I’m not sure who coined the phrase, and whether the term ‘drunkard’ refers to any particular physicist, but in simple terms the process is this: 

A physicist emerges from a bar late at night and has absolutely no idea which way home is. Every step he takes is in a completely random direction, and each step is uncorrelated with the previous one. (In other words, he forgets which way he was travelling in after every step.)  Where does he end up after ten minutes (assuming he is still on his feet)?

Of course, we don’t know the answer to this question – his movements are random – but we can say some things about his movement. First of all, on average, he will go no-where. He is just as likely to take a step northwards as southwards, so the mean position will be at the door of the bar. We could run a computer model here. Start lots of physicists at the door of the bar, and, at each time step, move each one, independently, either a step northwards or a step southwards. After several time steps, look where they are, on average. The centre of their distribution will be at the starting point.  BUT, the average distance of a physicist from the door will increase as time increases (that is, the distribution of the physicists spreads out). It can be shown (as Einstein did for Brownian Motion)  that the distance increases in proportion to the square root of time. If you quadruple the number of steps, the average distance from the door will double.

That’s a simple example, and realistic ones are more compllicated, usually with the motion being partly deterministic, or each step not being uncorrelated with the previous. But similar ideas apply. Buried in the above paragraph, I’ve hinted at two different approaches for considering this problem. One is simulating lots of examples – i.e. write down an equation of motion for a physicist, and simulate it on the computer lots of times.  For such a walk, this would be an example of a Langevin equation, after Paul Langevin, who studied Brownian Motion. (Technically, that’s not quite true, because the random part isn’t gaussian, but we could formulate the problem so it is, but that’s harder to describe.)

The other is considering the distribution of probability.

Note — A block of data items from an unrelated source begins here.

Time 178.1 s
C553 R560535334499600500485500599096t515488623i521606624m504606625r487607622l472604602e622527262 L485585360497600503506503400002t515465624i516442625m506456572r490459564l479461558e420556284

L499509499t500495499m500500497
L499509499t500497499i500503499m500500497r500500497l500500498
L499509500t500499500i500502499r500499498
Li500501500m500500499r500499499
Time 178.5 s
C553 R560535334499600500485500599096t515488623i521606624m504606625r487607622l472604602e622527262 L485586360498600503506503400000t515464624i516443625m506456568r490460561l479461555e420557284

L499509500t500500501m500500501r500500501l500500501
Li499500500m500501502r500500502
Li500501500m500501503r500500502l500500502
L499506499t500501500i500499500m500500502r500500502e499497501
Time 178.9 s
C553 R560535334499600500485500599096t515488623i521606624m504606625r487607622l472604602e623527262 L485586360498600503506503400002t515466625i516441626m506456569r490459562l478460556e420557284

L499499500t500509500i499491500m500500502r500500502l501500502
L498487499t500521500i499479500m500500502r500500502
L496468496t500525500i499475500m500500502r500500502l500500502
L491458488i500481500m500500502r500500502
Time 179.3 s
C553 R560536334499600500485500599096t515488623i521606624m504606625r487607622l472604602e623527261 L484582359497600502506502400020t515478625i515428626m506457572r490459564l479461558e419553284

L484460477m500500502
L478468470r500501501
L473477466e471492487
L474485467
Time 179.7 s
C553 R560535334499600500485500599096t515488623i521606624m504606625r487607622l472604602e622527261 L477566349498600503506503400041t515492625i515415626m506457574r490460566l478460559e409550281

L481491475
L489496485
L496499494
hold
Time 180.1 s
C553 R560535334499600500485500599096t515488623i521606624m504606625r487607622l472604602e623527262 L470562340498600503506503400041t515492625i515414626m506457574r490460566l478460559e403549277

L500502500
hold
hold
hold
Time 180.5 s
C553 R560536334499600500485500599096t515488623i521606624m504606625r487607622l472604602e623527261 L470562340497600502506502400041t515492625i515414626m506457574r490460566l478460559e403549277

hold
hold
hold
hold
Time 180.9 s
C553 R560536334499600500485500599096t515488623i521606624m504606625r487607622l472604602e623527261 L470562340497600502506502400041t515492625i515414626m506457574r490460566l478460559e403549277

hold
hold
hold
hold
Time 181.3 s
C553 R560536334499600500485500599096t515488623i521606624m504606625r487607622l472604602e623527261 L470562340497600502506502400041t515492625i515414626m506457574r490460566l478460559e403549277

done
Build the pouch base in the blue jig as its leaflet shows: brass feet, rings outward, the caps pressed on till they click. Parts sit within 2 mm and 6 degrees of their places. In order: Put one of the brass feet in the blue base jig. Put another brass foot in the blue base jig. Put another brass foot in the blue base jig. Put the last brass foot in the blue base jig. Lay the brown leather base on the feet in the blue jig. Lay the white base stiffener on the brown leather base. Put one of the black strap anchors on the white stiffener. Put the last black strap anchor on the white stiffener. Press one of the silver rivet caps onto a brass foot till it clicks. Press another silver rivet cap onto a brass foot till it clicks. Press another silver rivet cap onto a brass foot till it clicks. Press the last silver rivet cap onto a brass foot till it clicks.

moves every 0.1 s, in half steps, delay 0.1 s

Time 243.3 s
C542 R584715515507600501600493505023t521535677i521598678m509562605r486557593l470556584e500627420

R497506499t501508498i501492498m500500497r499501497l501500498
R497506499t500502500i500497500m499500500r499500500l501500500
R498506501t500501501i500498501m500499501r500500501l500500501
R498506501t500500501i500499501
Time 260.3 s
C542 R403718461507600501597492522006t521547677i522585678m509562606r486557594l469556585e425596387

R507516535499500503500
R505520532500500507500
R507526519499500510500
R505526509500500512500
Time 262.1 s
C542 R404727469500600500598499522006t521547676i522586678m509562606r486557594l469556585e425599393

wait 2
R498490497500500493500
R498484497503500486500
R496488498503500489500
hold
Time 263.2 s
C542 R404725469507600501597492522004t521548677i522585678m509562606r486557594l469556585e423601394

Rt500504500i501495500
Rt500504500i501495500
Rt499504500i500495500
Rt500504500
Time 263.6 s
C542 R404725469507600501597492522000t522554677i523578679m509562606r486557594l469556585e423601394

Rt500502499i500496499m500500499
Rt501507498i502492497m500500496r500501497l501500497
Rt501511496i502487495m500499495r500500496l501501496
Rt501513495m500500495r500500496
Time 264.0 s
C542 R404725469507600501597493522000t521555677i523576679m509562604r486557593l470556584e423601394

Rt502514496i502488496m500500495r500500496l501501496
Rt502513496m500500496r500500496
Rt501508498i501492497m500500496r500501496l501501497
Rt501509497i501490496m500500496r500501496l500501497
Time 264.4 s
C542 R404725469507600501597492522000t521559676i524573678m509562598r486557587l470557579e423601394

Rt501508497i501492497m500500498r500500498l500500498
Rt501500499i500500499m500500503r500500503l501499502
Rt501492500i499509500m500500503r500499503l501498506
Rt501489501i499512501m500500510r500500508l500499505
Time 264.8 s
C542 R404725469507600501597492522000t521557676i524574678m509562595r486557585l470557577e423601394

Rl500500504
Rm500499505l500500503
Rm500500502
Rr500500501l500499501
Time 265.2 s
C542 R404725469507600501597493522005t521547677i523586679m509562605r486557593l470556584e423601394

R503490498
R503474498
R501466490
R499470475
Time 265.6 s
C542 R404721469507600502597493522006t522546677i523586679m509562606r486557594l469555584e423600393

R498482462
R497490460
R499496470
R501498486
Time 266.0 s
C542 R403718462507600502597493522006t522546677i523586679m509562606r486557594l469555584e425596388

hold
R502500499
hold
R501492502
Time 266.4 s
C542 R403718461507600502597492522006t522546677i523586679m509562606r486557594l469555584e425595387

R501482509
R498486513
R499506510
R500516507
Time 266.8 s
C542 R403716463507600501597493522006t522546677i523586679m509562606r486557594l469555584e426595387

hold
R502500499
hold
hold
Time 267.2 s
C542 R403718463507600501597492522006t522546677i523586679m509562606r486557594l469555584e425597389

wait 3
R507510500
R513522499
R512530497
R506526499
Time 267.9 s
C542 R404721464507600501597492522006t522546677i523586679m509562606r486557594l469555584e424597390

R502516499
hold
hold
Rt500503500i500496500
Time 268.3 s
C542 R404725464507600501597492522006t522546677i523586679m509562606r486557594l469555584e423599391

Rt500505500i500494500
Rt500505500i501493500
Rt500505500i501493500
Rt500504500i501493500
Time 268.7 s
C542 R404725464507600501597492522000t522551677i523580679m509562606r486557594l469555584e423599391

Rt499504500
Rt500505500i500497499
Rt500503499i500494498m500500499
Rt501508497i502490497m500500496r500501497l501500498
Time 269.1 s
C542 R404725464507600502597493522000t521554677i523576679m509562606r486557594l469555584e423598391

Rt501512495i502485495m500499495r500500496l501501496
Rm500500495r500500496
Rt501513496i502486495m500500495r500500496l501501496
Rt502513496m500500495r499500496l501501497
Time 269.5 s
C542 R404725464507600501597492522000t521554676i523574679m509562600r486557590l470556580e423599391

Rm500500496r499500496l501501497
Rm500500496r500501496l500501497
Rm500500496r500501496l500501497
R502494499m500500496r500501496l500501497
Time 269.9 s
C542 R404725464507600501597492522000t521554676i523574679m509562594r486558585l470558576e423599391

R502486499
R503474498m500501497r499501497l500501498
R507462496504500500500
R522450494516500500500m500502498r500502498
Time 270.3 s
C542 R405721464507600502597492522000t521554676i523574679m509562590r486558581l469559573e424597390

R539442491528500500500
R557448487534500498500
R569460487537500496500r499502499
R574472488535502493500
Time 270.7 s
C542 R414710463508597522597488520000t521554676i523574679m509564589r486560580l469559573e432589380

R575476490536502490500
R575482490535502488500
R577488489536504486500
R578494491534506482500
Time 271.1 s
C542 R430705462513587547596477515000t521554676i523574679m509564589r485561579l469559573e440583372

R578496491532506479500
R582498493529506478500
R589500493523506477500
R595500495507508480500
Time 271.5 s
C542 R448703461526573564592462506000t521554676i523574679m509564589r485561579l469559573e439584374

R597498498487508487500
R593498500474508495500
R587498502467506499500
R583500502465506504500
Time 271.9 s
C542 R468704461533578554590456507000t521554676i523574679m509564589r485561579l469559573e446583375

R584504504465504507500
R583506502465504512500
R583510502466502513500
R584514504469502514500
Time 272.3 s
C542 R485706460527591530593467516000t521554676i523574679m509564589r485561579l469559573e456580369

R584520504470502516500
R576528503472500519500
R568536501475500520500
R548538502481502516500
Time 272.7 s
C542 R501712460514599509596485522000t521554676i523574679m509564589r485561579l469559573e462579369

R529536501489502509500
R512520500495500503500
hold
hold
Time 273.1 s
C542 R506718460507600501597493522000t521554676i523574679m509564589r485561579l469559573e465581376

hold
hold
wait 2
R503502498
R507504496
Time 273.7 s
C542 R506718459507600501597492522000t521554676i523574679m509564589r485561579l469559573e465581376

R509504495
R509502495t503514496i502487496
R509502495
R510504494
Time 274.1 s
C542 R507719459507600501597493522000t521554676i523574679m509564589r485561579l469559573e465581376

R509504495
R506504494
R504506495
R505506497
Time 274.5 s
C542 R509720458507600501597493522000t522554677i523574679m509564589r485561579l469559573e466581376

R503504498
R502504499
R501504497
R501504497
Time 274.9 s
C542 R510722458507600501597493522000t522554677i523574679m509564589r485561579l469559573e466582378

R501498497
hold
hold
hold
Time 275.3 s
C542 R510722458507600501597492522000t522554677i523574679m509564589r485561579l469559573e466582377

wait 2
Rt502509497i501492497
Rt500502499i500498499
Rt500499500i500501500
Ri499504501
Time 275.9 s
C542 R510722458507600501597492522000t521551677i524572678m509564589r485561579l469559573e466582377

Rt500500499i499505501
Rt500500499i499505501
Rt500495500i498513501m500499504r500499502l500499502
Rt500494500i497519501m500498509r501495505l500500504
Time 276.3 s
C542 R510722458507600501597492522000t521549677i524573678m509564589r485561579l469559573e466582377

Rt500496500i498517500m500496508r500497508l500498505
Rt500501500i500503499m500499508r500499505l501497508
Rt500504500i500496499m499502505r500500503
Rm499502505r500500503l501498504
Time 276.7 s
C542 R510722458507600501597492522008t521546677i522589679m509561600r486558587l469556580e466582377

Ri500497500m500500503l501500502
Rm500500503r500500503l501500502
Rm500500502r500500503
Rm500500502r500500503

Instead of writing down an equation for each physicist, we construct an equation for the probability of finding a physicist at a given point in space, and describe how that probability changes with time. This is called the Fokker-Planck equation. The two equations are equivalent descriptions of the same thing – from the Langevin equation you can i derive the Fokker-Planck equation. Which you choose to work with depends a bit on what you are trying to do.

So we have the same process, but we can use either method to describe it. That’s quite often the case in physics. Another nice example is the equivalence between Schroedinger’s equation and the Feynman path integral in quantum mechanics, but I’ll leave that to another blog entry.